Hué avant le départ, sifflé et très critiqué à l'Euro 2024, Gareth Southgate a qualifié l'Angleterre pour une deuxième finale continentale d'affilée. Une performance inédite au pays du football.

"Mis au pilori, insulté, mais c'est l'Angleterre de Southgate en finale", a résumé le quotidien "The Guardian", pour qui disputer une nouvelle finale, trois ans après l'échec contre l'Italie aux tirs au but, constitue "un progrès extraordinaire au vu de l'histoire de l'Angleterre".

Southgate n'est pas Alf Ramsey, le patron des "Three Lions" qui a remporté la Coupe du monde 1966 à domicile. Mais il a stabilisé l'équipe dans les sommets du football avec, en huit ans, un quart de finale (Mondial 2022), une demi-finale (Mondial 2018) et deux finales, donc. Avant lui, l'Angleterre n'en avait disputé qu'une, celle du titre, en vingt-trois grands tournois, Euros et Mondiaux confondus.

Le manager de 53 ans, à l'expérience limitée sur un banc, a su rebâtir des fondations solides sur un champ de ruines quand la fédération lui a confié les clés, en 2016, au sortir d'un Euro raté sous Roy Hodgson et d'une éphémère succession manquée par Sam Allardyce.

"Je pense que nous avons offert à nos supporters quelques-unes des meilleures soirées de ces 50 dernières années, et j'en suis très fier", a-t-il savouré mercredi après la qualification acquise face aux Pays-Bas (2-1).
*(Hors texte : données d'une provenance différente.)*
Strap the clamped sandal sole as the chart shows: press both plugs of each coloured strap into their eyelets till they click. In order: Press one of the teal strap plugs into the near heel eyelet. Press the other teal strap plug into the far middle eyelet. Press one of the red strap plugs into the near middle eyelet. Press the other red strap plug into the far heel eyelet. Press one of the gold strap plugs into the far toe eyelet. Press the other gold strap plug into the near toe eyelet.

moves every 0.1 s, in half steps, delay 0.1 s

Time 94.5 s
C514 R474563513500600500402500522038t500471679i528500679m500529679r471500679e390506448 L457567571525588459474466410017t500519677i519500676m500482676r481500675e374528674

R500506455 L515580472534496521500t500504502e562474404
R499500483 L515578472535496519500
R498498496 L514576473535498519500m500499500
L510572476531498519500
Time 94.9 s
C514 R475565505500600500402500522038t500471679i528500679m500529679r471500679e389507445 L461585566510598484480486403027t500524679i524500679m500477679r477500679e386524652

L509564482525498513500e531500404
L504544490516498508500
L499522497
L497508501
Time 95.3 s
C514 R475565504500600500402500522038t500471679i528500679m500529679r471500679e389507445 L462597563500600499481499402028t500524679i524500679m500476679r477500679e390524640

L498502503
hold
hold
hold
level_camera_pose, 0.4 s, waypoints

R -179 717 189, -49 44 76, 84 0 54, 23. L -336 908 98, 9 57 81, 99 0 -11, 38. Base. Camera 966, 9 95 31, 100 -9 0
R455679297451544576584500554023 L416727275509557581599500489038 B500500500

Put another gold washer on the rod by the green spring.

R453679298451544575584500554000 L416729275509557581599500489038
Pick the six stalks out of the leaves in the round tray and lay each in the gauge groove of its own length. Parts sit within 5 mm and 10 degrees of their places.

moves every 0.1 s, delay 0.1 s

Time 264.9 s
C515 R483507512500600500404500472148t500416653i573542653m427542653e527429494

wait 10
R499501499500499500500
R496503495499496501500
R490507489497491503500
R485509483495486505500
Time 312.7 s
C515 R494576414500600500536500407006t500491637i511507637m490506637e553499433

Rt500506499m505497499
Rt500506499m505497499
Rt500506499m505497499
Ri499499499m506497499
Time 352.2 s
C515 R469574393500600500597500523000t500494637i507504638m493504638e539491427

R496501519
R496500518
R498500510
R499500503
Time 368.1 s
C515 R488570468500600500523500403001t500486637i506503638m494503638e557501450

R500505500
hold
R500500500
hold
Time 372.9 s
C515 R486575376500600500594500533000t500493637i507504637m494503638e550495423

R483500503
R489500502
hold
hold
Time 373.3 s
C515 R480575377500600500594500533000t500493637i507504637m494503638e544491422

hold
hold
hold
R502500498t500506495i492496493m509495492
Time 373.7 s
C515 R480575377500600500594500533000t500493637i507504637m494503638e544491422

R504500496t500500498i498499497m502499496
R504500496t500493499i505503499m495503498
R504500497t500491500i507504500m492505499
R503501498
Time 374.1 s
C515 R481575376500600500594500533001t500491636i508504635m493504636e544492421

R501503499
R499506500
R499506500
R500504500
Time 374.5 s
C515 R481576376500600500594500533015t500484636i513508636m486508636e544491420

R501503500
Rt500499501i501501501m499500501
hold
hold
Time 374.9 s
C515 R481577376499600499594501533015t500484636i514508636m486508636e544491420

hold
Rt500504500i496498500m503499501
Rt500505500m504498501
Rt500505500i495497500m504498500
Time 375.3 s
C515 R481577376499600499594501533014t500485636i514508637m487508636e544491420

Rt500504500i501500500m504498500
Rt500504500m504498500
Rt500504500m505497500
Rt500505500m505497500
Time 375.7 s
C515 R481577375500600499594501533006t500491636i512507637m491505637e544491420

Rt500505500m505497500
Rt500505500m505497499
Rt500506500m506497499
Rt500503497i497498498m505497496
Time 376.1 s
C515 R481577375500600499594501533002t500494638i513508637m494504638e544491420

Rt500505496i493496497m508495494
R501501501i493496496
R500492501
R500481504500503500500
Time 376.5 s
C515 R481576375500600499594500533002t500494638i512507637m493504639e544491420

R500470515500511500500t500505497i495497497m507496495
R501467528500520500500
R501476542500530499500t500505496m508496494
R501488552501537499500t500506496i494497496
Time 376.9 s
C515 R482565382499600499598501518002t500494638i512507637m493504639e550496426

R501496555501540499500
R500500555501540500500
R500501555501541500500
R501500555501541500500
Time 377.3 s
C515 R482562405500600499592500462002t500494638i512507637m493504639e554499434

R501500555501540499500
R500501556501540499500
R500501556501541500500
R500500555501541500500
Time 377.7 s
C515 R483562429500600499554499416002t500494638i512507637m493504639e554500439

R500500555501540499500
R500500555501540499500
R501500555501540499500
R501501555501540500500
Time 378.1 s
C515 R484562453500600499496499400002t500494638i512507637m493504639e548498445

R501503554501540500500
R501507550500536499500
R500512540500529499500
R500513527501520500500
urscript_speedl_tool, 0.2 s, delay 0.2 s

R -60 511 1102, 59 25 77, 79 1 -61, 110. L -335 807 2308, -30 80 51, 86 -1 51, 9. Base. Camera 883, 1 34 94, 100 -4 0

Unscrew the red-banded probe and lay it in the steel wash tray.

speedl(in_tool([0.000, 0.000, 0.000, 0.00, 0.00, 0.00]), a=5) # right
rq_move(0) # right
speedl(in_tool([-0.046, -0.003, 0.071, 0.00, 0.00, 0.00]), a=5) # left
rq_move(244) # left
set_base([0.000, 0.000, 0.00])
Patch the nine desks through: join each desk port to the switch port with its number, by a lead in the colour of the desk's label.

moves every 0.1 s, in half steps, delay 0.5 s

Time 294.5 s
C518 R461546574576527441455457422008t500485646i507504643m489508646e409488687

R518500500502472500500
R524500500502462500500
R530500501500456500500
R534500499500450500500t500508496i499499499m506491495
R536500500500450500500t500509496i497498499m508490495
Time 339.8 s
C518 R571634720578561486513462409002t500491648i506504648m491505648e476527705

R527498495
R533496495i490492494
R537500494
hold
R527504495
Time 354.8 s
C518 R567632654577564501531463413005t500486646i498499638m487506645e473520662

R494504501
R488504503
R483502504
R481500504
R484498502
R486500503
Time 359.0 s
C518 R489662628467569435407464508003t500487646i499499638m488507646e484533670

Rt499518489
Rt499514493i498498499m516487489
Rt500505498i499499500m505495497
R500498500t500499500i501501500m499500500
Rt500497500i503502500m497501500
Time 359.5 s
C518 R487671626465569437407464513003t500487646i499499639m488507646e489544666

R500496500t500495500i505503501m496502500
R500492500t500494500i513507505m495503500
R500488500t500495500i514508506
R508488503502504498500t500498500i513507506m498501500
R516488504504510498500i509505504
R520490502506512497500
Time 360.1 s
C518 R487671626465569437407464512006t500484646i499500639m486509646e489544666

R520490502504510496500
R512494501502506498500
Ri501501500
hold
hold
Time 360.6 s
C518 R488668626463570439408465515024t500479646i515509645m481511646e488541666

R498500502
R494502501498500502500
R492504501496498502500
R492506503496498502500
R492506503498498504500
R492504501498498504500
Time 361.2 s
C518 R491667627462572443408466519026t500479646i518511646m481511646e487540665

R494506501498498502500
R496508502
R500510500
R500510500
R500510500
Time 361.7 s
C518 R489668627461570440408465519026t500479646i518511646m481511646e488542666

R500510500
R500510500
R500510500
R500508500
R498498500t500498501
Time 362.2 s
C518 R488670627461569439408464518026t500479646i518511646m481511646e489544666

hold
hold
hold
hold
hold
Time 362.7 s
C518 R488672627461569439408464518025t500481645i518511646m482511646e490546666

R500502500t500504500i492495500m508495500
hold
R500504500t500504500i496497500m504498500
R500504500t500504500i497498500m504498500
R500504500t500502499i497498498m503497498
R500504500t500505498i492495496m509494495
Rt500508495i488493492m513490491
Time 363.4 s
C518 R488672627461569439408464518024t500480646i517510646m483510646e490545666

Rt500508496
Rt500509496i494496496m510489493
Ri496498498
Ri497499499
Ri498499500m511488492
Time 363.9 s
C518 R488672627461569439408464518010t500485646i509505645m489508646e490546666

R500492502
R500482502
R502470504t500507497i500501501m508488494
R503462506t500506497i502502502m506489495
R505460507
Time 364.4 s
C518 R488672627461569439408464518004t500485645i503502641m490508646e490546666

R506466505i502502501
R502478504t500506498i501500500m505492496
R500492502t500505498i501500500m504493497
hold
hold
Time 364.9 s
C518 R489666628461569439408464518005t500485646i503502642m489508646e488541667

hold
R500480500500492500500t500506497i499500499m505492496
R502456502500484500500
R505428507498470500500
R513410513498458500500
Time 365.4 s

Le vent du bonheur soufflait aussi fort, à Dortmund, que les critiques qui ont touché le sélectionneur avant et pendant le tournoi en Allemagne. "Nous voulons tous être aimés, non? Quand vous faites quelque chose pour votre pays et que vous êtes fier d'être Anglais, c'est difficile de ne pas être aimé et de recevoir toutes les critiques. Pouvoir célébrer une deuxième finale est très, très spécial", a-t-il dégusté.

Changements inspirés et idées arrêtées

Le dernier match amical, perdu contre l'Islande à Wembley, s'était terminé sous des sifflets, principalement dirigés vers le sélectionneur, incapable selon le public de bonifier le grand talent de ses joueurs. Une fois en Allemagne, les critiques ont redoublé, notamment de la part des anciennes gloires de la sélection. Durant le premier tour, poussif, Southgate a même été visé par des gobelets en plastique jetés des tribunes.

Touché, mais pas coulé, le technicien a assumé ses choix, notamment celui d'un "onze" de départ quasi inchangé, où seul le jeune milieu Kobbie Mainoo a gagné une place de titulaire.

Les spectateurs et les experts ont réclamé à cor et à cri la sortie de Jude Bellingham et Harry Kane, titulaires impuissants contre la Slovaquie (2-1 a.p.) en huitièmes? Le premier a égalisé dans le temps additionnel et le second a mis le but de la qualification en prolongation.

En quarts, ses changements tardifs ont encore fait grincer des dents. Mais les entrants Cole Palmer, Trent Alexander-Arnold et Ivan Toney, à la réputation établie sur coups de pied arrêtés, ont permis la qualification avec des tirs au but réussis contre la Suisse (1-1, 5-3 tab). De quoi effacer, en partie, le douloureux souvenir de la séance manquée contre l'Italie, en finale de l'édition 2021 à Wembley...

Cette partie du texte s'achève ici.